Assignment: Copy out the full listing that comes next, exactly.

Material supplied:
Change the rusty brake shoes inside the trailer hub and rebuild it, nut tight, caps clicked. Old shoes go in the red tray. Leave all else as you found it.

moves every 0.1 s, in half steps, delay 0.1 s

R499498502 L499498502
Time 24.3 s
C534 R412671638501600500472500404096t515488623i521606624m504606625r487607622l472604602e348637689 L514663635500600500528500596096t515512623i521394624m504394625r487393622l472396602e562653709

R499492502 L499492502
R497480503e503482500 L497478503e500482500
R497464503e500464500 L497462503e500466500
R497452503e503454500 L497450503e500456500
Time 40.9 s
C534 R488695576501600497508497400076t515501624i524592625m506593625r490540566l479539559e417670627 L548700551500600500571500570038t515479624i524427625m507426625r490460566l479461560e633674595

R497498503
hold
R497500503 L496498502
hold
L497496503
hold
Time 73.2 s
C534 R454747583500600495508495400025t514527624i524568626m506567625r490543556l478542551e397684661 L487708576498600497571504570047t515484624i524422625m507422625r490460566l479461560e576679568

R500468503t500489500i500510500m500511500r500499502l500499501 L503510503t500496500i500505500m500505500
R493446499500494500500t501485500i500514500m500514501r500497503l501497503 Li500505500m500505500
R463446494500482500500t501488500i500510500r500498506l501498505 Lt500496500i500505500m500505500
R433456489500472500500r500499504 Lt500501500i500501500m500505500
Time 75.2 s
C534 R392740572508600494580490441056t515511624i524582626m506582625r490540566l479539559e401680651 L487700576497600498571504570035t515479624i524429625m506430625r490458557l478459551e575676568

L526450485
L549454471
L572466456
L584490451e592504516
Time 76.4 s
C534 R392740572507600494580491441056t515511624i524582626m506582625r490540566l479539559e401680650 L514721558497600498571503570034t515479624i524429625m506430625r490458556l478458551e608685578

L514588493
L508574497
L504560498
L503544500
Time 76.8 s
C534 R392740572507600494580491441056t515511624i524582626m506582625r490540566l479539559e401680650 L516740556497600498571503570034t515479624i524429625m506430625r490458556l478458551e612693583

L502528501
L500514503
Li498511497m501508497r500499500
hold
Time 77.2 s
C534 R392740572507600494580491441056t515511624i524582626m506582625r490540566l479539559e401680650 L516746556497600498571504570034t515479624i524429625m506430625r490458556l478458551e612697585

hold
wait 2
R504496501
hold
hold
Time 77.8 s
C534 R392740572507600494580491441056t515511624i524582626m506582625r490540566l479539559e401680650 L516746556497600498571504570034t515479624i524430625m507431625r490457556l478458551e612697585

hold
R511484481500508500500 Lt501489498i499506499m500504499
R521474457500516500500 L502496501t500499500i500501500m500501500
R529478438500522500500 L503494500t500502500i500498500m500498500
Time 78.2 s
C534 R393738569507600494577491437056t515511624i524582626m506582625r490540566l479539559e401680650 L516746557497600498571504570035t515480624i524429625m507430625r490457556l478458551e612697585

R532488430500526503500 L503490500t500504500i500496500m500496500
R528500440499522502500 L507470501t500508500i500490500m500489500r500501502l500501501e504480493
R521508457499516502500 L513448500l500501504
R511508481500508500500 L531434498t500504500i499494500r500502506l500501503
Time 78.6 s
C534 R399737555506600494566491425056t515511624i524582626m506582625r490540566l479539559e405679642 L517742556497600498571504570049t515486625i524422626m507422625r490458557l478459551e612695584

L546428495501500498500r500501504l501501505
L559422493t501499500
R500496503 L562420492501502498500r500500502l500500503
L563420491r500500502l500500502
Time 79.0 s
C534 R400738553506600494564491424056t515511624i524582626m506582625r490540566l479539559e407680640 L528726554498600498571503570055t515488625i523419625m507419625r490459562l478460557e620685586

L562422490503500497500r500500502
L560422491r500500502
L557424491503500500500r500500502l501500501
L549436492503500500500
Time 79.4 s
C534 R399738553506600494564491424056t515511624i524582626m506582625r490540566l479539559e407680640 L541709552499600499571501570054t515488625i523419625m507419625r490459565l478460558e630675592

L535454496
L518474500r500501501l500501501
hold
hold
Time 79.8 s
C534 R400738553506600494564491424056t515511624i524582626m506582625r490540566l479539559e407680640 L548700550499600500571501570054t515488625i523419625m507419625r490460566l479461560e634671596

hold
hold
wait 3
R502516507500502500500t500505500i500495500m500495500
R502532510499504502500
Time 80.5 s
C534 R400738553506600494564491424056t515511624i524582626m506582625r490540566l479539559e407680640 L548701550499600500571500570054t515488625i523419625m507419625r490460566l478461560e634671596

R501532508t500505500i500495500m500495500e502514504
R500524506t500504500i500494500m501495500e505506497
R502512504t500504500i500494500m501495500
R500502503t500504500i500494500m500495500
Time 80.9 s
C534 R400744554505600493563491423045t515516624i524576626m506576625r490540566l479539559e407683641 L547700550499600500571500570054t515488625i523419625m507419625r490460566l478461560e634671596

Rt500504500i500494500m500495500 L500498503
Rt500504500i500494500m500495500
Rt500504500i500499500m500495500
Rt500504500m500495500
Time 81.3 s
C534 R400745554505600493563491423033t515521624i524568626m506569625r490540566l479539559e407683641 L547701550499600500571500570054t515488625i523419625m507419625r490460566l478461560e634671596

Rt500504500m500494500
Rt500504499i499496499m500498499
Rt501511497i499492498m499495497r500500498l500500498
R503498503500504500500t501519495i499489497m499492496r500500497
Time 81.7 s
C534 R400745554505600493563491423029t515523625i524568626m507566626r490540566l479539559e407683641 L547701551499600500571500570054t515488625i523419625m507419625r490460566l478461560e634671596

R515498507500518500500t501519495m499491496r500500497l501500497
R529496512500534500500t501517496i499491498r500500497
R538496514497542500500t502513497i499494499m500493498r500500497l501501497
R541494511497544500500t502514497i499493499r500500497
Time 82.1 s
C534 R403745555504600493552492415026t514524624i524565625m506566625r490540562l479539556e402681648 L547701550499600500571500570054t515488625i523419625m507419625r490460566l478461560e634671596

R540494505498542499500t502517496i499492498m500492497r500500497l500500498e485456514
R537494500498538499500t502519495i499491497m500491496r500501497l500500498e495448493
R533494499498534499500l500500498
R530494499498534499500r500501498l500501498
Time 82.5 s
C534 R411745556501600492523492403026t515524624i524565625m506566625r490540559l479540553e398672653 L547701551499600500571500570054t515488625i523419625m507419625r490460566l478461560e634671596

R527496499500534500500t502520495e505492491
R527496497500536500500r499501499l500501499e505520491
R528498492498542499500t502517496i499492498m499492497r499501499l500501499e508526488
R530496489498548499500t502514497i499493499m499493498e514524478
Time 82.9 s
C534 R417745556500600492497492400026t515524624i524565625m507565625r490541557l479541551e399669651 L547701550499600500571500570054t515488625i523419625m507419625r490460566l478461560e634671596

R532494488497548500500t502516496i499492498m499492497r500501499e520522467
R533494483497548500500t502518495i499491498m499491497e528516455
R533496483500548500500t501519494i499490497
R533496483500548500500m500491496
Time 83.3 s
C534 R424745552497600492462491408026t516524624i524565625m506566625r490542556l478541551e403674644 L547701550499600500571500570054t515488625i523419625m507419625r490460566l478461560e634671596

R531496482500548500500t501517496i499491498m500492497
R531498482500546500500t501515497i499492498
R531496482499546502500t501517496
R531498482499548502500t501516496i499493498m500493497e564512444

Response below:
Change the rusty brake shoes inside the trailer hub and rebuild it, nut tight, caps clicked. Old shoes go in the red tray. Leave all else as you found it.

moves every 0.1 s, in half steps, delay 0.1 s

R499498502 L499498502
Time 24.3 s
C534 R412671638501600500472500404096t515488623i521606624m504606625r487607622l472604602e348637689 L514663635500600500528500596096t515512623i521394624m504394625r487393622l472396602e562653709

R499492502 L499492502
R497480503e503482500 L497478503e500482500
R497464503e500464500 L497462503e500466500
R497452503e503454500 L497450503e500456500
Time 40.9 s
C534 R488695576501600497508497400076t515501624i524592625m506593625r490540566l479539559e417670627 L548700551500600500571500570038t515479624i524427625m507426625r490460566l479461560e633674595

R497498503
hold
R497500503 L496498502
hold
L497496503
hold
Time 73.2 s
C534 R454747583500600495508495400025t514527624i524568626m506567625r490543556l478542551e397684661 L487708576498600497571504570047t515484624i524422625m507422625r490460566l479461560e576679568

R500468503t500489500i500510500m500511500r500499502l500499501 L503510503t500496500i500505500m500505500
R493446499500494500500t501485500i500514500m500514501r500497503l501497503 Li500505500m500505500
R463446494500482500500t501488500i500510500r500498506l501498505 Lt500496500i500505500m500505500
R433456489500472500500r500499504 Lt500501500i500501500m500505500
Time 75.2 s
C534 R392740572508600494580490441056t515511624i524582626m506582625r490540566l479539559e401680651 L487700576497600498571504570035t515479624i524429625m506430625r490458557l478459551e575676568

L526450485
L549454471
L572466456
L584490451e592504516
Time 76.4 s
C534 R392740572507600494580491441056t515511624i524582626m506582625r490540566l479539559e401680650 L514721558497600498571503570034t515479624i524429625m506430625r490458556l478458551e608685578

L514588493
L508574497
L504560498
L503544500
Time 76.8 s
C534 R392740572507600494580491441056t515511624i524582626m506582625r490540566l479539559e401680650 L516740556497600498571503570034t515479624i524429625m506430625r490458556l478458551e612693583

L502528501
L500514503
Li498511497m501508497r500499500
hold
Time 77.2 s
C534 R392740572507600494580491441056t515511624i524582626m506582625r490540566l479539559e401680650 L516746556497600498571504570034t515479624i524429625m506430625r490458556l478458551e612697585

hold
wait 2
R504496501
hold
hold
Time 77.8 s
C534 R392740572507600494580491441056t515511624i524582626m506582625r490540566l479539559e401680650 L516746556497600498571504570034t515479624i524430625m507431625r490457556l478458551e612697585

hold
R511484481500508500500 Lt501489498i499506499m500504499
R521474457500516500500 L502496501t500499500i500501500m500501500
R529478438500522500500 L503494500t500502500i500498500m500498500
Time 78.2 s
C534 R393738569507600494577491437056t515511624i524582626m506582625r490540566l479539559e401680650 L516746557497600498571504570035t515480624i524429625m507430625r490457556l478458551e612697585

R532488430500526503500 L503490500t500504500i500496500m500496500
R528500440499522502500 L507470501t500508500i500490500m500489500r500501502l500501501e504480493
R521508457499516502500 L513448500l500501504
R511508481500508500500 L531434498t500504500i499494500r500502506l500501503
Time 78.6 s
C534 R399737555506600494566491425056t515511624i524582626m506582625r490540566l479539559e405679642 L517742556497600498571504570049t515486625i524422626m507422625r490458557l478459551e612695584

L546428495501500498500r500501504l501501505
L559422493t501499500
R500496503 L562420492501502498500r500500502l500500503
L563420491r500500502l500500502
Time 79.0 s
C534 R400738553506600494564491424056t515511624i524582626m506582625r490540566l479539559e407680640 L528726554498600498571503570055t515488625i523419625m507419625r490459562l478460557e620685586

L562422490503500497500r500500502
L560422491r500500502
L557424491503500500500r500500502l501500501
L549436492503500500500
Time 79.4 s
C534 R399738553506600494564491424056t515511624i524582626m506582625r490540566l479539559e407680640 L541709552499600499571501570054t515488625i523419625m507419625r490459565l478460558e630675592

L535454496
L518474500r500501501l500501501
hold
hold
Time 79.8 s
C534 R400738553506600494564491424056t515511624i524582626m506582625r490540566l479539559e407680640 L548700550499600500571501570054t515488625i523419625m507419625r490460566l479461560e634671596

hold
hold
wait 3
R502516507500502500500t500505500i500495500m500495500
R502532510499504502500
Time 80.5 s
C534 R400738553506600494564491424056t515511624i524582626m506582625r490540566l479539559e407680640 L548701550499600500571500570054t515488625i523419625m507419625r490460566l478461560e634671596

R501532508t500505500i500495500m500495500e502514504
R500524506t500504500i500494500m501495500e505506497
R502512504t500504500i500494500m501495500
R500502503t500504500i500494500m500495500
Time 80.9 s
C534 R400744554505600493563491423045t515516624i524576626m506576625r490540566l479539559e407683641 L547700550499600500571500570054t515488625i523419625m507419625r490460566l478461560e634671596

Rt500504500i500494500m500495500 L500498503
Rt500504500i500494500m500495500
Rt500504500i500499500m500495500
Rt500504500m500495500
Time 81.3 s
C534 R400745554505600493563491423033t515521624i524568626m506569625r490540566l479539559e407683641 L547701550499600500571500570054t515488625i523419625m507419625r490460566l478461560e634671596

Rt500504500m500494500
Rt500504499i499496499m500498499
Rt501511497i499492498m499495497r500500498l500500498
R503498503500504500500t501519495i499489497m499492496r500500497
Time 81.7 s
C534 R400745554505600493563491423029t515523625i524568626m507566626r490540566l479539559e407683641 L547701551499600500571500570054t515488625i523419625m507419625r490460566l478461560e634671596

R515498507500518500500t501519495m499491496r500500497l501500497
R529496512500534500500t501517496i499491498r500500497
R538496514497542500500t502513497i499494499m500493498r500500497l501501497
R541494511497544500500t502514497i499493499r500500497
Time 82.1 s
C534 R403745555504600493552492415026t514524624i524565625m506566625r490540562l479539556e402681648 L547701550499600500571500570054t515488625i523419625m507419625r490460566l478461560e634671596

R540494505498542499500t502517496i499492498m500492497r500500497l500500498e485456514
R537494500498538499500t502519495i499491497m500491496r500501497l500500498e495448493
R533494499498534499500l500500498
R530494499498534499500r500501498l500501498
Time 82.5 s
C534 R411745556501600492523492403026t515524624i524565625m506566625r490540559l479540553e398672653 L547701551499600500571500570054t515488625i523419625m507419625r490460566l478461560e634671596

R527496499500534500500t502520495e505492491
R527496497500536500500r499501499l500501499e505520491
R528498492498542499500t502517496i499492498m499492497r499501499l500501499e508526488
R530496489498548499500t502514497i499493499m499493498e514524478
Time 82.9 s
C534 R417745556500600492497492400026t515524624i524565625m507565625r490541557l479541551e399669651 L547701550499600500571500570054t515488625i523419625m507419625r490460566l478461560e634671596

R532494488497548500500t502516496i499492498m499492497r500501499e520522467
R533494483497548500500t502518495i499491498m499491497e528516455
R533496483500548500500t501519494i499490497
R533496483500548500500m500491496
Time 83.3 s
C534 R424745552497600492462491408026t516524624i524565625m506566625r490542556l478541551e403674644 L547701550499600500571500570054t515488625i523419625m507419625r490460566l478461560e634671596

R531496482500548500500t501517496i499491498m500492497
R531498482500546500500t501515497i499492498
R531496482499546502500t501517496
R531498482499548502500t501516496i499493498m500493497e564512444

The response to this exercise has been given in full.